The Broncos also have a dearth of offensive play-makers. Outside of Sutton, who is playing at a top-5 in the NFL level, the Broncos have had to go through the high variance of an up-and-down rookie tight end in Fant, the disappointment of the non-Sutton WRs in DaeSean Hamilton and Tim Patrick, and just non-difference makers in the pass game at receiver or tight end.
Again, these deficiencies in personnel absolutely would have an impact on any quarterback's ANY/A, and this holds true for Lock on Sunday and the 2019 Broncos offense.
Furthermore, as has become the hot topic in Broncos Country following Lock being named the starter and the fanbase needing something new to get a bit riled up about, the conservative nature of Scangarello.
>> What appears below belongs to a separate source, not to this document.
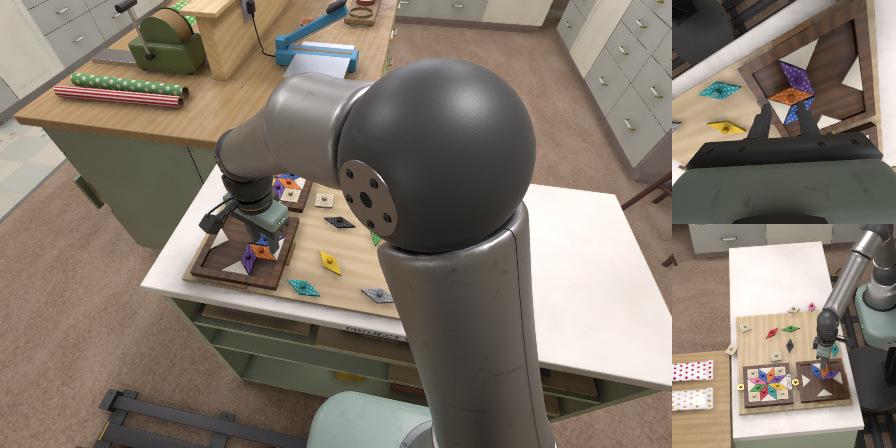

After the first quarter's scripted plays in which the Broncos have moved the ball (and even scored!) at a very high clip, the offensive play calling falls off a cliff from the second to the fourth quarter.
The personnel, as indicated above, has a major role in these issues as the Broncos lack enough bonafide difference-makers on offense to really open things up, but Scangarello’s play-calling deserves scrutiny.
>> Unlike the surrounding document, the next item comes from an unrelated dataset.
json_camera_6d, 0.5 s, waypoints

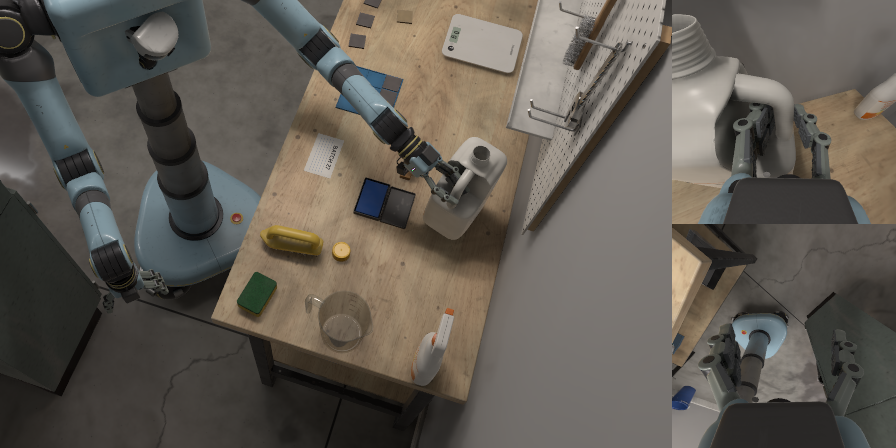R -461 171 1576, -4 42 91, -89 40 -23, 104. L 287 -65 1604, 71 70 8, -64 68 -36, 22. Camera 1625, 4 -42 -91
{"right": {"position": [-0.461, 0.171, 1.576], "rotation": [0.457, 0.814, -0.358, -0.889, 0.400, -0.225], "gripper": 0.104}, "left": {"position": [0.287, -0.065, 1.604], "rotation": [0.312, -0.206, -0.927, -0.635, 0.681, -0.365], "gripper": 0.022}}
Lock is the one who has to make the reads and choose when and where to throw the football, but Scangarello and his play-calling struggles after the first quarter would be hampering any quarterback's ANY/A.
Perhaps you are a statistician, or anyone with a somewhat analytical brain and thinking to yourself, 'Okay, we get it that ANY/A is an interesting indicator of a passer’s success, but Hello?! 18 completions on 28 attempts in one game? Has anyone heard of sample size?! I mean how different would this be if Hamilton had caught that third down pass?'
You would be resoundingly correct. It is impossible to draw anything definitive from Lock’s first game statistics, let alone his first start as a professional quarterback. If anything, this should simply be an indicator that how the Broncos' victory on Sunday was an offensive anomaly and that Lock should regress towards the mean of league average after he plays the Houston Texans on Sunday.
What it Means
With each passing rep in practice, to each drop-back during a game, the Broncos will need to lengthen the leash for Lock. It is understandable trying to spoon-feed him to start, especially in the context of the issues the Broncos have on offense in personnel, but the ANY/A is a concerning statistic coming out of Lock’s first game.
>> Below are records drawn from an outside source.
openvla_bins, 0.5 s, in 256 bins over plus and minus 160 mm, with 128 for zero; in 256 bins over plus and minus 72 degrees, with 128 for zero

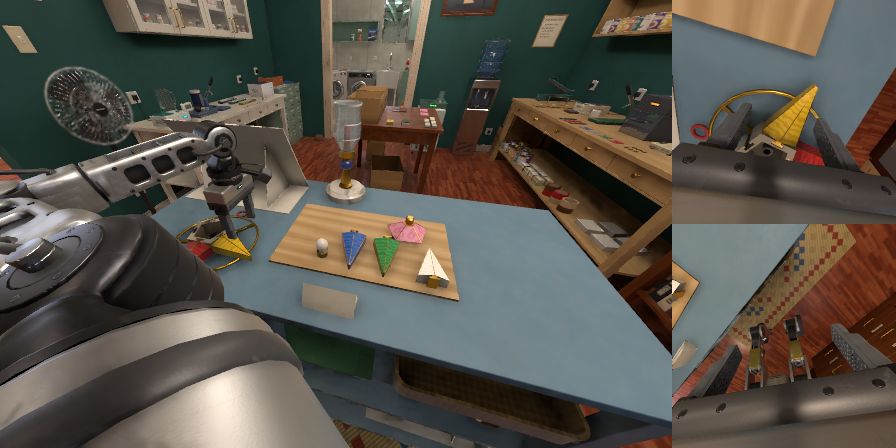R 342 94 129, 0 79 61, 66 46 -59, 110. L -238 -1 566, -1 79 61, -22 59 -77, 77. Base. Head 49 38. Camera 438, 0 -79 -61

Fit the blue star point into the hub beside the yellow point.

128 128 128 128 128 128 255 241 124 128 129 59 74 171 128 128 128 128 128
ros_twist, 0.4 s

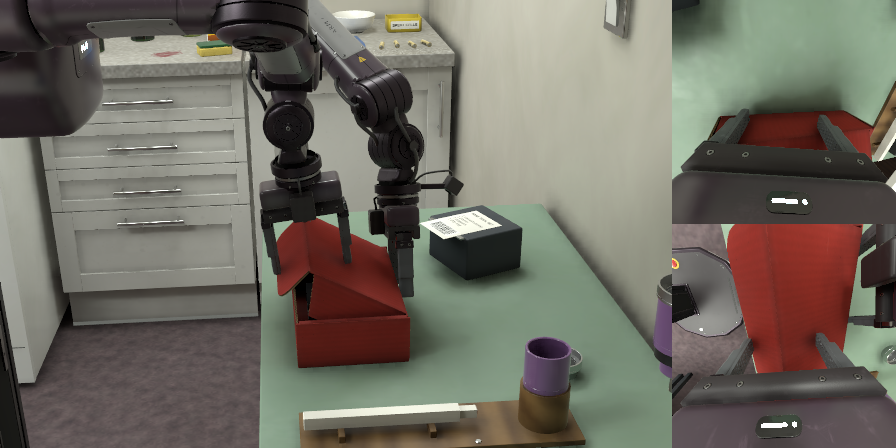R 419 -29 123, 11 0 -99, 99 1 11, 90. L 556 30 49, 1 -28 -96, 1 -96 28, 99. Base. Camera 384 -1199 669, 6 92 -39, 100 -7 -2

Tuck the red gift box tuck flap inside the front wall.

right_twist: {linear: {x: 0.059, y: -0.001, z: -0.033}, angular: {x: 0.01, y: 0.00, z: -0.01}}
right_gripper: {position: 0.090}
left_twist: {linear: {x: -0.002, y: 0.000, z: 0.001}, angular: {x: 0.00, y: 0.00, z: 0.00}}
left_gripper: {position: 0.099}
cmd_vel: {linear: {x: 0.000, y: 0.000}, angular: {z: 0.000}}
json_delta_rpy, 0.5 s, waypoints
Houston does not possess the pass-rushing prowess of the Chargers, and the Broncos will much more likely have to play keep-up rather than sit on a lead against DeShaun Watson and the Texans offense.
Does the single-game sample size of Lock’s ANY/A mean much? Probably not.
But it is a valuable tool in contextualizing his performance as a quarterback. Hopefully, the checkdowns decrease in nature, and Lock is able to hit more high-caliber throws at a higher rate as the season progresses.
The training wheels will likely remain on for the foreseeable future, but given the high rate of checkdowns and dump-offs this past Sunday, it's hard to imagine Lock and the offense being able to keep up and win games for the rest of the season playing like they did against the Chargers.
Hopefully, soon the Broncos can take those training wheels off and, in the least, be the parent holding the bike seat from behind as the child rides along and gains more confidence with just a bit more freedom. Sure, the kid might not be ready to ride the two wheels on the bike by himself, but just how can he progress with the training wheels on? Therein lies the rub.